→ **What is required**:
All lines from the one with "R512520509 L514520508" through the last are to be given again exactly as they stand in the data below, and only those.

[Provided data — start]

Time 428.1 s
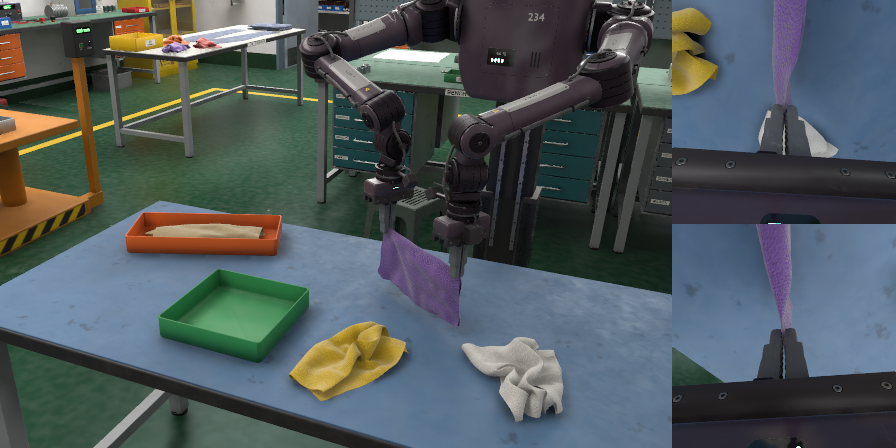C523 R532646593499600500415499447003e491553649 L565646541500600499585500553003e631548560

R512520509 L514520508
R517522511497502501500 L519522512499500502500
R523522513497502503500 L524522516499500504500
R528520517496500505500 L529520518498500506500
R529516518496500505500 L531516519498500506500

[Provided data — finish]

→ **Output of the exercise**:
R512520509 L514520508
R517522511497502501500 L519522512499500502500
R523522513497502503500 L524522516499500504500
R528520517496500505500 L529520518498500506500
R529516518496500505500 L531516519498500506500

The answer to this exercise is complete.